Holy Work - Colossians 3:17


Let me tell you the stories of two hard-working folks.
The first is that of a young pastor who has just accepted his first appointment.  He spends time each week visiting among the congregation, trying to get to know the membership and the church’s history. He spends hours each week preparing for Bible Study and seeking God’s direction in the crafting of each Sunday’s sermon.  The pastor spends time sitting with families in the hospital, and the shut-ins in the nursing home.  He becomes involved in various groups within the community that seek to touch the lives of the of those who struggle from day to day.
The second is a florist within the same congregation. She sits quietly in the pews each week. On Monday morning she opens up her business. She prepares each arrangement carefully, as if each were a work of art that would be on display, conscious of the hearts and lives each delivery would affect. With her sales complete, she looks through her inventory and selects the most beautiful flowers left. She then prepares three more arrangements, carefully removing any indication that they come from her shop, writes on each card “You are not alone,” and drops them off at the front desk off the hospital with directions for them to be delivered anonymously to their three members who had been admitted during the past week. On Thursday nights, she teaches a free class on creating artificial arrangements on a budget for a group of widows in the community.   
Which of these two were undoubtedly doing holy work?
The answer is both.
Too often in our minds we limit our thinking about holy work to the work of ministers and missionaries.  If a lay person is involved, they must be working alongside a pastor or at least under the direct sanction and design of the church, and most definitely must mention the name of Jesus.  Others of us think that if it is in the church, or in the name of the church, it is sacred, if it is outside the church, or doesn’t include the name of Jesus, its secular.  That’s just not the case.
We have to realize that it is not the action that makes work or an activity holy, it is the attitude of our hearts behind it.  Last year I read a devotional that included a quote from Rev. Dr. A. W. Tozer that really seemed to capture this line of thinking.  Tozer wrote is his book, The Pursuit of God, “It is not what a man does that determines whether his work is sacred or secular, it is why he does it.”
Your heart, your motive, determine whether your work is holy…not what you are doing.  That’s why it doesn’t matter whether you are a pastor of a church or the owner of a florist shop, the work of either can be holy work.
According to Tozer, according to the Word of God, what makes a work holy is whether we are seeking to glorify God or ourselves, whether we are doing it with hearts filled with love, or hearts fill with resentment over what we are having to do.
Paul writes, “whatever you do, in word or deed, do everything in the name of the Lord Jesus, giving thanks to God the Father through him.”
With this understanding, doing whatever we do in the name of Jesus, and remembering to have thankful hearts as we do them…then anything and everything becomes holy work.
Preaching, teaching Sunday School, assembling manna bags, filling a transport of supplies for Liberia, visiting shut-ins, setting up tables for a fellowship meal, washing dishes after a church dinner, can all be holy work.

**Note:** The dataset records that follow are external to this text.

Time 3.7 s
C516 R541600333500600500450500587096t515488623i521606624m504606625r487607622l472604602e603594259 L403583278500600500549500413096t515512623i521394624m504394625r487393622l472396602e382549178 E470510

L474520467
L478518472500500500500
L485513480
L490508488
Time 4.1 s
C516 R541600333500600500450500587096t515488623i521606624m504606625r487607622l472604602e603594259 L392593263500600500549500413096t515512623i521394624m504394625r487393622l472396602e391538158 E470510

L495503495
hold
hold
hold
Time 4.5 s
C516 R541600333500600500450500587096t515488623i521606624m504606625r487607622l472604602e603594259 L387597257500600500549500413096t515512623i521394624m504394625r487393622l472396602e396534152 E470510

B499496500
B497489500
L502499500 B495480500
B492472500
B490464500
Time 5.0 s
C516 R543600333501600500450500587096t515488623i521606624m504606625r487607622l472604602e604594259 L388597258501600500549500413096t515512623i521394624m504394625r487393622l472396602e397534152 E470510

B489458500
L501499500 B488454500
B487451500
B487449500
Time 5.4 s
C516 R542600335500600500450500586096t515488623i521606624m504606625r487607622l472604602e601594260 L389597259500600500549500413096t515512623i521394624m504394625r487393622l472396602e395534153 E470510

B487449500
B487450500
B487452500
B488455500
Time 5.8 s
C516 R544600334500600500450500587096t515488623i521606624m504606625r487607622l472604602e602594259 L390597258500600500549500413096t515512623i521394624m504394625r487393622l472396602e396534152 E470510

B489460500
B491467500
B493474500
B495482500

Teaching math to a class full of sixth graders can be holy work.
Coaching a children’s soccer team can be holy work.
Painting a room or a picture can be holy work.
Working in the flower garden or trimming shrubs can be holy work.
Building a house can be holy work.
Running a business can be holy work.
Working in a textile mill can be holy work.
Doing laundry can be holy work.
Cooking dinner can be holy work.
Vacuuming the house and even cleaning the bathrooms can be holy work.
There is no task that is too challenging or too mundane for it to become holy work.  I remember a conversation I had with a member of one of the congregations that I have served over the years who had turned her weekly ironing into holy work.  She spent time in prayer as she was ironing.  As she would work the wrinkles out of each garment, she would pray for the member of her family who would be wearing that.  Thanking God for that person and asking God to protect and guide that family member.   She would also thank God that she had the ability to perform that task for her family.
Anything we do, if it is done in the Name of Jesus Christ and giving thanks to God—meaning that our labors are seeking not to satisfy ourselves, but to glorify God, reflecting the redeeming, life-giving, self-sacrificing character of God, can become holy work.  When our labors become more about God and seeking to reflect Him, in whatever we are doing, whether through our words or our actions, and not about us or what we can get out of it, or are not getting out of it, then all our labor, all that we do, becomes holy work.
This morning we gather to receive and celebrate a meal in which we are reminded of the Holy Work of Christ…may this meal of simple bread and juice that becomes the holy body and blood of Christ remind us that God can take even the simplest, even the most common of items, and make them holy, using them as a means of pouring out His grace upon the world.
My brothers and sisters, as we come forward to receive this meal, and as many of us celebrate this Labor Day Holiday, may we consider why we do what we do, make every effort to glorify God through our labors, giving thanks to God, if for nothing else, that we have the ability to do them, and offer all that we do in the name of Jesus Christ, so that all things become labors of love, so that “whatever we do, in word or deed,” becomes sacred, holy, work.

In the Name of the Father and of the Son and of the Holy Spirit, Amen.